The Panel noted that both the Otsuka Europe and Otsuka UK prescribing information stated ‘Samsca treatment should be interrupted and hypotonic fluid administered if serum sodium increases ≥12 mmol/L within 24 hours or ≥18 mmol/L within 48 hours’ whereas the Samsca SPC accessed by the Panel on the eMC website on 18 June stated ‘In case serum sodium increases ≥ 12 mmol/L within 24 hours or ≥ 18 mmol/L within 48 hours, tolvaptan treatment is to be interrupted or discontinued followed by administration of hypotonic fluid’. The Panel further noted that both the Otsuka UK and Otsuka Europe Samsca prescribing information listed very common as >1/10 and common as >1/100 to < 1/10 which was inconsistent with the SPC which described very common as being ≥ 1/10 and common as ≥ 1/100 to < 1/10. The Panel noted that the Otsuka UK prescribing information dated December 2018 and the Otsuka Europe prescribing information dated October 2018 were not consistent with the Samsca SPC in terms of what should occur when serum sodium increased and the definition of frequency of common and very common adverse events. The Panel noted that it had not seen the associated promotional materials which were also the subject of the admission. On the basis that it was implicit that the prescribing information provided as part of the voluntary admission was the same as that on the materials at issue the Panel ruled a breach of the Code in relation to the Otsuka Europe and Otsuka UK prescribing information and associated materials.

The Panel noted its comments and rulings above in relation to the Samsca prescribing information and considered that both Otsuka Europe and Otsuka UK had failed to maintain high standards; a breach of the Code was ruled.

The Panel considered that such failures brought discredit upon, and reduced confidence in, the pharmaceutical industry. It was crucial that health professionals and others could rely completely upon the industry for up-to-date and accurate information about their medicines particularly information, the omission of which could potentially impact patient safety. A breach of the Code was ruled in relation to both companies.

The Panel noted Otsuka Europe’s submission that the issues above highlighted that the process for implementing changes to SPCs was still failing to ensure that there was no inconsistency between SPCs and prescribing information.

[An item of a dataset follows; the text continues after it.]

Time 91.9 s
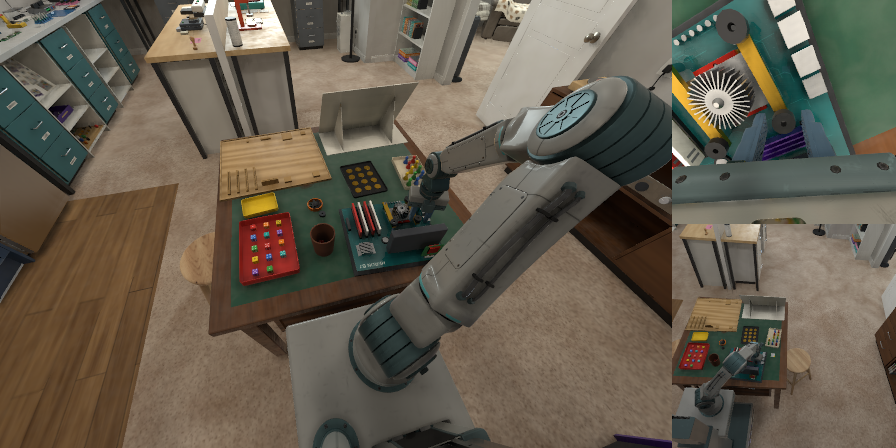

The Panel noted that in Case AUTH/3042/6/18 (Otsuka UK) the Panel ruled a breach of the Code in relation to Jinarc prescribing information which omitted a contraindication and was, therefore, inconsistent with the SPC current at that time, and was not up-to-date and a breach of the Code in relation to five Abilify Maintena materials that Otsuka submitted did not contain the latest version of prescribing information.

The Panel noted that in Case AUTH/3041/6/18 (Otsuka Europe) the Panel ruled breaches of the Code in relation to 7 Jinarc promotional materials issued by Otsuka Europe related to a website that did not contain the latest version of the prescribing information.
In Case AUTH/3123/11/18 Otsuka Europe was ruled in breach of the Code as it had failed to timely and robustly address inadequacies in a critical process (updating prescribing information) that had the potential to impact patient safety.

The Panel noted that in this case in relation to the Samsca prescribing information Otsuka Europe had failed to comply with its undertakings in Cases AUTH/3041/6/18 and AUTH/3123/11/18 and Otsuka UK its undertaking in Case AUTH/3042/6/18. The Panel therefore ruled a breach of the Code in relation to Otsuka UK and two breaches of the Code in relation to Otsuka Europe.

The Panel considered that in failing to identify the issues with the prescribing information prior to the independent review and having prescribing information which was inconsistent with the SPC current at that time, and was not up-to-date on materials available for Samsca for up to eight months meant that both Otsuka Europe and Otsuka UK had failed to maintain high standards and a breach of the Code was ruled.

The Panel noted the importance of undertakings and considered that failure to comply with the undertakings and assurance previously given meant that Otsuka Europe and Otsuka UK had brought discredit upon, and reduced confidence in, the pharmaceutical industry. The Panel thus ruled a breach of the Code.